男性側の離婚で注意すべきポイントの1つ目は、「目的を明確にする」ということです。

離婚を切り出された時点で、妻側が「離婚を望む」という意思は明らかになりました。このとき、夫側の立場で、離婚を戦略的に有利に進めるための大きな分岐点は、次の2つです。

  • 「あなたが離婚を希望するかどうか」
  • 「裁判になったとき、離婚できるかどうか」

特に、離婚が交渉、調停によっては解決せず、訴訟となったときには、民法上、裁判によって離婚ができる原因は、次の5つに限定されています。これを「法定離婚原因」といいます。

民法770条1項

夫婦の一方は、次に掲げる場合に限り、離婚の訴えを提起することができる。
一 配偶者に不貞な行為があったとき。
二 配偶者から悪意で遺棄されたとき。
三 配偶者の生死が三年以上明らかでないとき。
四 配偶者が強度の精神病にかかり、回復の見込みがないとき。
五 その他婚姻を継続し難い重大な事由があるとき。

民法(e-Gov法令検索)

この2つの分岐点によって、夫側(男性側)でのとるべき戦略が異なります。つまり、あなたの目的が明確になっていなければ、最適な戦略を決めることができないのです。

参考までに、夫側の離婚への希望と、裁判になったときに離婚が認められ得る民法上の離婚原因があるかどうかによって、夫側が考えておくべき将来の方針について、表にまとめておきました。

スクロールできます
男性側も離婚を希望する男性側は離婚したくない
裁判で離婚できるできるだけ有利な離婚条件になるよう交渉する離婚調停までに復縁したいと伝える
裁判で離婚できない離婚条件について夫側が有利に交渉を進められる離婚訴訟まで争い、離婚を拒否しつづける

あわせて、「妻が離婚してくれないが、離婚したい」という方に向けた解説「妻から離婚を請求されているが、離婚したくない」という方に向けた解説を参考にしてください。

【ポイント2】性急に離婚を急がない

喧嘩する男女

男性側が注意すべきポイントの2つ目は、「性急に離婚を急がない」ことです。

妻から離婚を切り出されたからといって、「必ず」離婚をしなければならないわけではありません。妻側に弁護士がつき、「いずれにしても調停、裁判を求めるから、離婚せざるを得ない」と強く説得されても、あきらめないでください。

結婚が夫婦間の合意によって成立するように、離婚も合意によって成立するのが原則です。

夫側が離婚を拒否したときには、裁判で離婚が成立する理由には、法律上の制限があります。

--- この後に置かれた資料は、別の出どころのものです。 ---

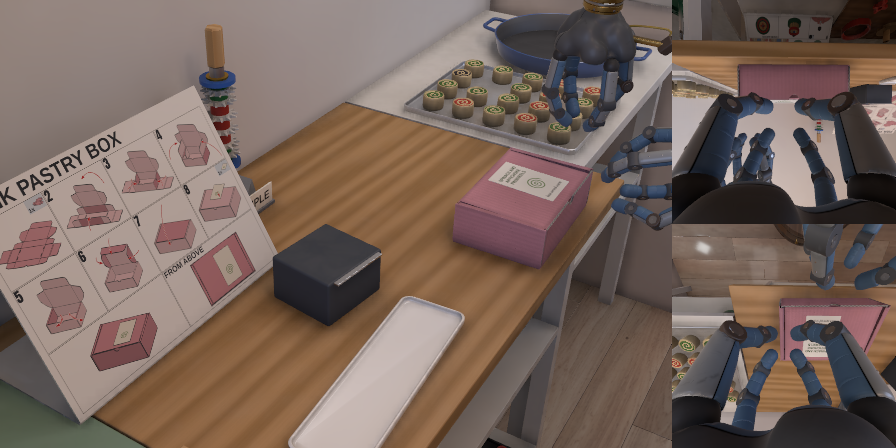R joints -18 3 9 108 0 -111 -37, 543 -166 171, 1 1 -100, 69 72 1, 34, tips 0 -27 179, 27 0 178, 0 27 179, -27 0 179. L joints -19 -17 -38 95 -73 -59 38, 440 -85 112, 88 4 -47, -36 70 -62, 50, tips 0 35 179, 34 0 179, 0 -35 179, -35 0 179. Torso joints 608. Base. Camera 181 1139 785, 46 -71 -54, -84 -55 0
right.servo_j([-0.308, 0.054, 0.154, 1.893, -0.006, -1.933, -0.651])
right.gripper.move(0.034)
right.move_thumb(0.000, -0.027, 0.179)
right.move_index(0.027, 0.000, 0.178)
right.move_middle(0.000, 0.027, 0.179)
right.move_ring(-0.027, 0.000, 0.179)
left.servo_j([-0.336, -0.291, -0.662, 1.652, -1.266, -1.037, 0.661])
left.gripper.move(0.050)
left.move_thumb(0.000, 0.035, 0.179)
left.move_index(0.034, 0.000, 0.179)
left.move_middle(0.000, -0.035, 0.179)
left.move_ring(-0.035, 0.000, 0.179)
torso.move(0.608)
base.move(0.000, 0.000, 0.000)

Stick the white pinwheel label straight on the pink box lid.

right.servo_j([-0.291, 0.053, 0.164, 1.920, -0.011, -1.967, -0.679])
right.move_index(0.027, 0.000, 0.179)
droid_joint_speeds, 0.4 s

具体的には、裁判になって離婚が認められる理由は、先ほど解説した通り、次の5つです。

民法770条1項

夫婦の一方は、次に掲げる場合に限り、離婚の訴えを提起することができる。
一 配偶者に不貞な行為があったとき。
二 配偶者から悪意で遺棄されたとき。
三 配偶者の生死が三年以上明らかでないとき。
四 配偶者が強度の精神病にかかり、回復の見込みがないとき。
五 その他婚姻を継続し難い重大な事由があるとき。

民法(e-Gov法令検索)

重要なポイントは、不倫、暴力などの証拠がない限り、妻側が離婚を希望したとしても、夫側の同意なく一方的に離婚することは結構難しい、ということです。

そのため、夫側の立場で有利に離婚を進めるために、「離婚を急がない」作戦が効を奏する場合があります。

夫側が、話し合っている期間中の生活費、つまり「婚姻費用」を負担しなければならない場合には、その点も踏まえた方針決定をしなければなりません。

すぐ離婚するのか、婚姻費用を払いながら争うのか、どちらが経済的に得かを考えならが進めるのがおすすめです。詳しくは「別居中の生活費を請求する方法と、その相場」についての解説も参考にしてください。

【ポイント3】できるだけ話し合いによる解決を試みる

はてな

妻側から離婚を強く求められたときに、夫側が注意すべきポイントの3つ目は、「できるだけ話し合いをこころみる」ということです。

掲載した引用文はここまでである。